In the ever-changing real estate landscape, the demand for affordable housing remains a formidable force. With innovative developments and a commitment to equitable practices, the industry is working to bridge the gap between demand and supply in a subsector that is undergoing significant changes.
It’s a simple fact. Potential tenants aren’t prioritizing the same things as in years past, and according to The Habitat Company Vice President of Community Development David Mevis, various factors, like the ongoing evolution of work dynamics, has ushered in a new era of housing demands.
To start, the incorporation of “work from home” flexibility into housing units and common areas is a prominent trend. With remote work becoming the norm, renters now expect the convenience of remote-work capabilities—a shift in preference that has prompted developers to integrate advanced technology, such as keyless entry systems, throughout buildings, which not only enhances the resident experience, but also improves operational efficiency.

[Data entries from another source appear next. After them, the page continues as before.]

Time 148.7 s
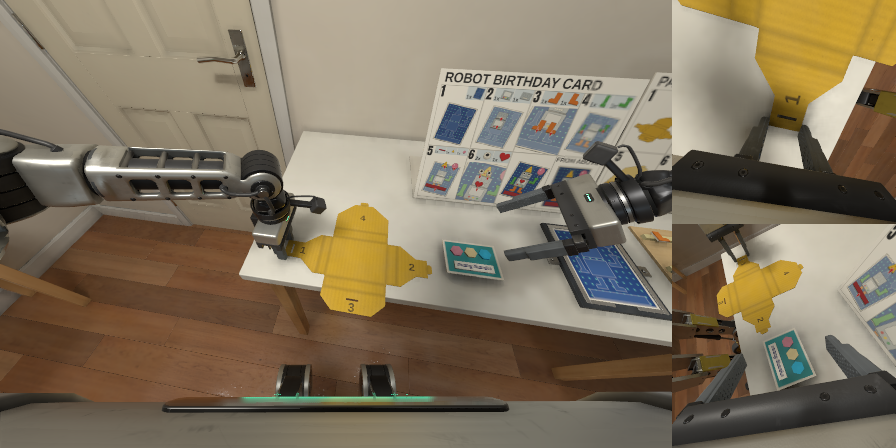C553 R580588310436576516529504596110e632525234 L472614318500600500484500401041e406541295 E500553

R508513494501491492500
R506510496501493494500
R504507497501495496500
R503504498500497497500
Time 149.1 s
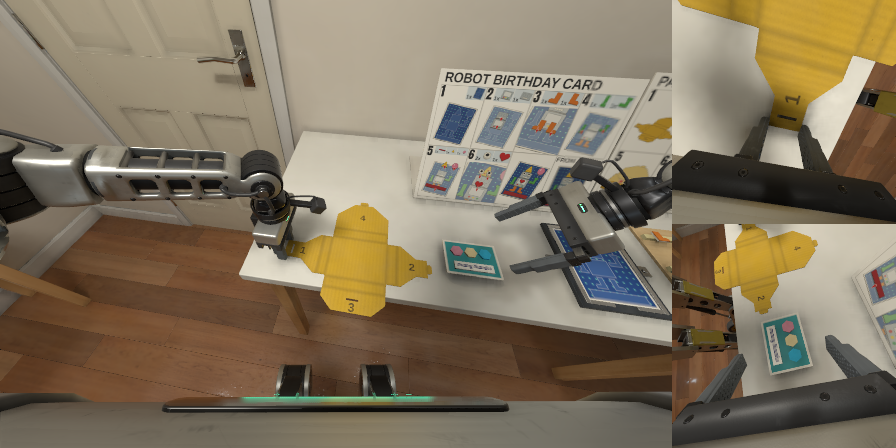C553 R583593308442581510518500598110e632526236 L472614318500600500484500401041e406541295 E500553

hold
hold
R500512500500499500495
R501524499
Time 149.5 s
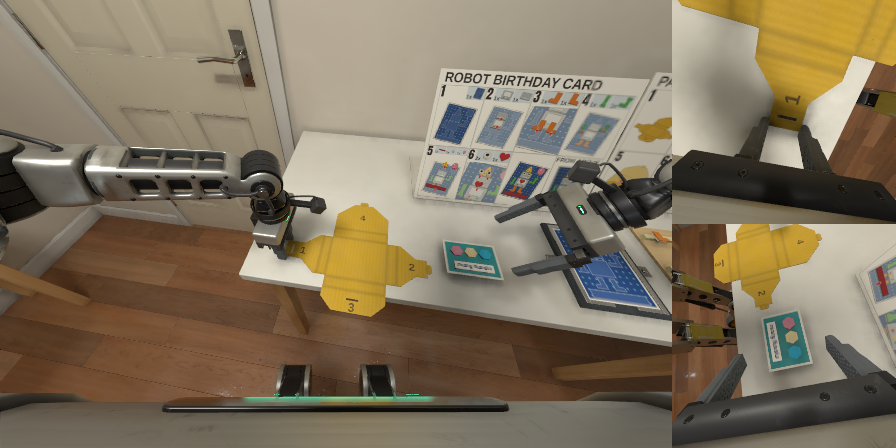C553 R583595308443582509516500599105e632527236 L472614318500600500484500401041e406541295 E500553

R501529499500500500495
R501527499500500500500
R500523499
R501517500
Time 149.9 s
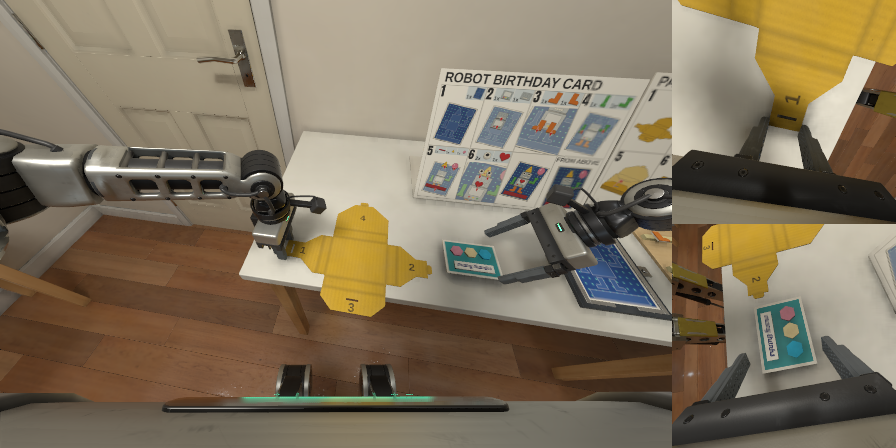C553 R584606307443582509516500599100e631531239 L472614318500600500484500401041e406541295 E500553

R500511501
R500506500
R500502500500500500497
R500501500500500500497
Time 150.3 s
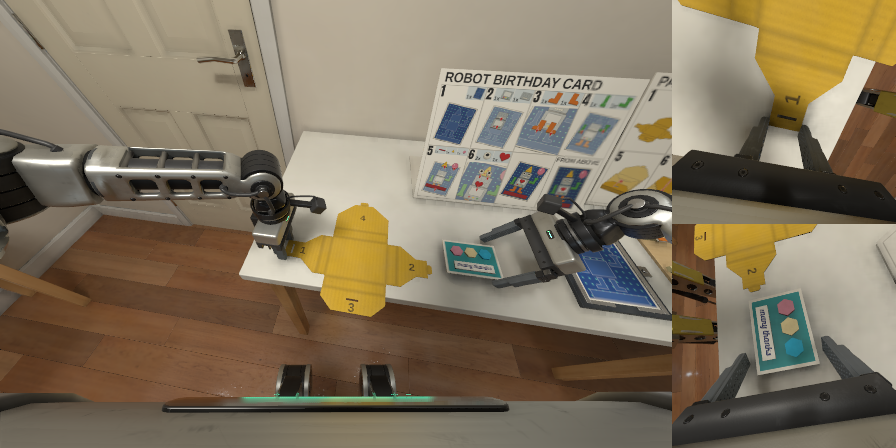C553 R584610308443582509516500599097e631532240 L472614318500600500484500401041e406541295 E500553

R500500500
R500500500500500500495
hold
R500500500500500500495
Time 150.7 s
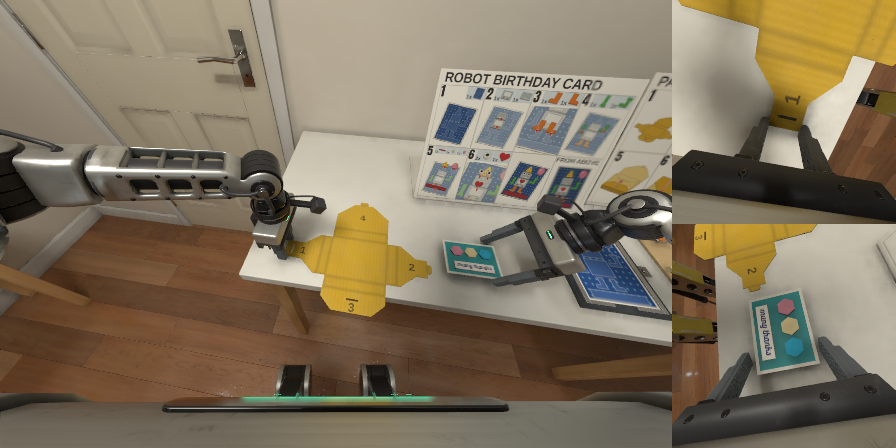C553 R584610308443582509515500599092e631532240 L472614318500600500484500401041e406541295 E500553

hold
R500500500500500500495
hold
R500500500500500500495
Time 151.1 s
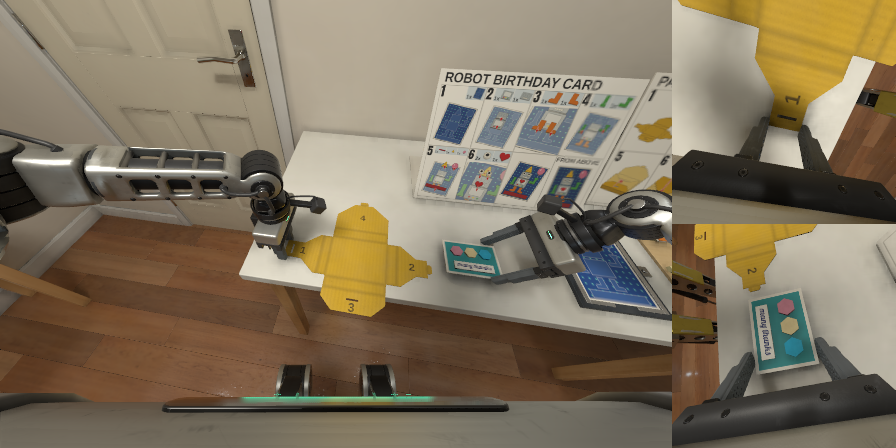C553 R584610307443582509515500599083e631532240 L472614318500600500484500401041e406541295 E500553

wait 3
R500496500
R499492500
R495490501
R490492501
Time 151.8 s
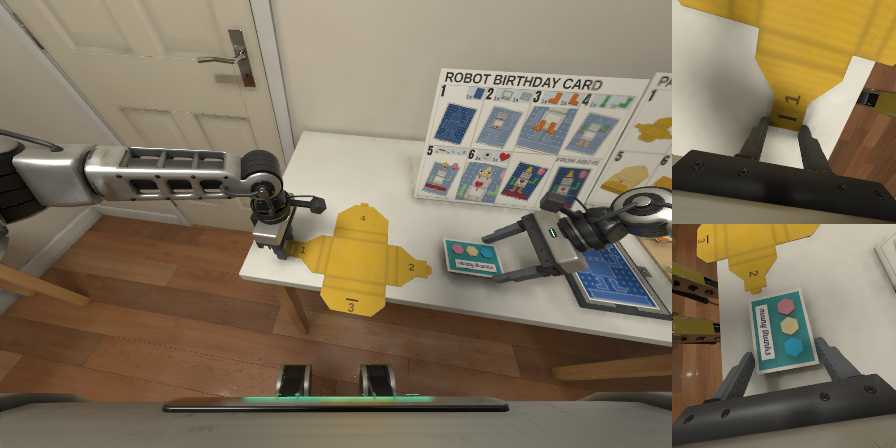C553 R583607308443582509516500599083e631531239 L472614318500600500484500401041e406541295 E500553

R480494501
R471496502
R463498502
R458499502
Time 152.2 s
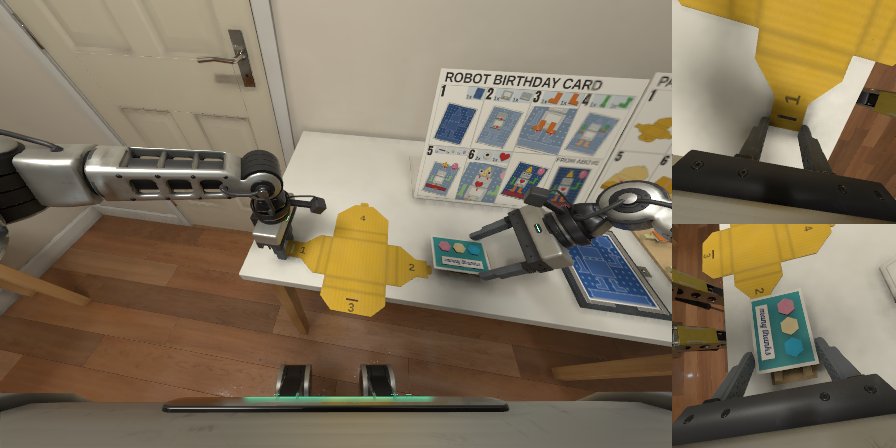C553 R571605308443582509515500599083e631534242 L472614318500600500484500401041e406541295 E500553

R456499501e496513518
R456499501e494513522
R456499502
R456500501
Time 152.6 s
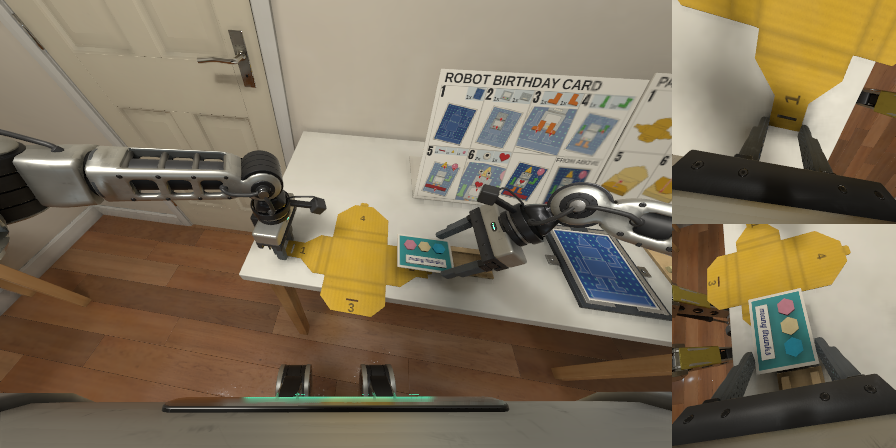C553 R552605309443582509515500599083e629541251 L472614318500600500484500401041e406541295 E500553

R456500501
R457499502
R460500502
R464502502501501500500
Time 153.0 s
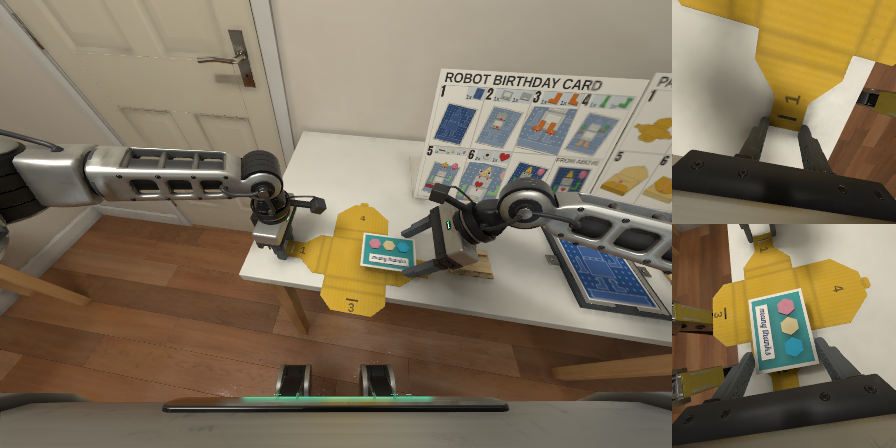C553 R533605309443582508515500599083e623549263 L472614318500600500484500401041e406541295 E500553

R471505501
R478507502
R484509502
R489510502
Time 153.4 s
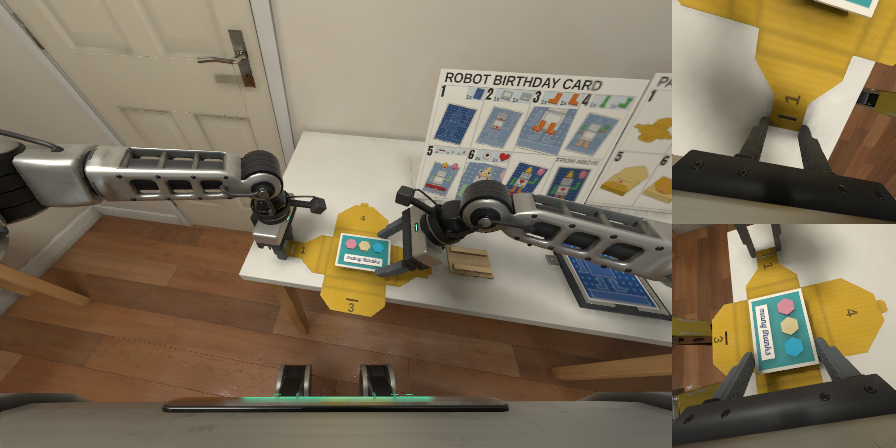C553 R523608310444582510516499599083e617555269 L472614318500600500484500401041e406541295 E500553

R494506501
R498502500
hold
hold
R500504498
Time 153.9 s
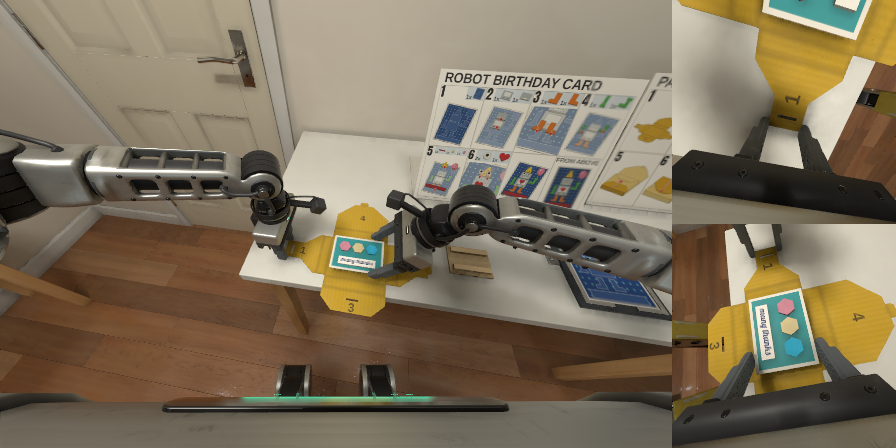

And the increasing emphasis on holistic well-being cannot be ignored, for example, the focus on wellness amenities that cater to both physical and mental health. Outdoor spaces designed for social engagement and fitness activities, including yoga classes, have become highly demanded. Simultaneously, the industry’s commitment to sustainability and green building practices has grown stronger. Equitable Transit Oriented Developments (ETOD) have gained traction, with a focus on creating inclusive projects that cater to diverse socio-economic groups.
However, with these trends comes unique challenges. Mevis said that developers are tasked with managing an expanding set of policy objectives aimed at addressing various social challenges though affordable housing. Despite these objectives, though, resources are diminishing, exposing developers to significant risks and financial exposure. Bureaucratic hurdles at various levels of review and approval further compound the complexities of the development process.
When assessing the state of affordable housing demand and occupancy rates, Mevis emphasized the rising need for subsidized housing.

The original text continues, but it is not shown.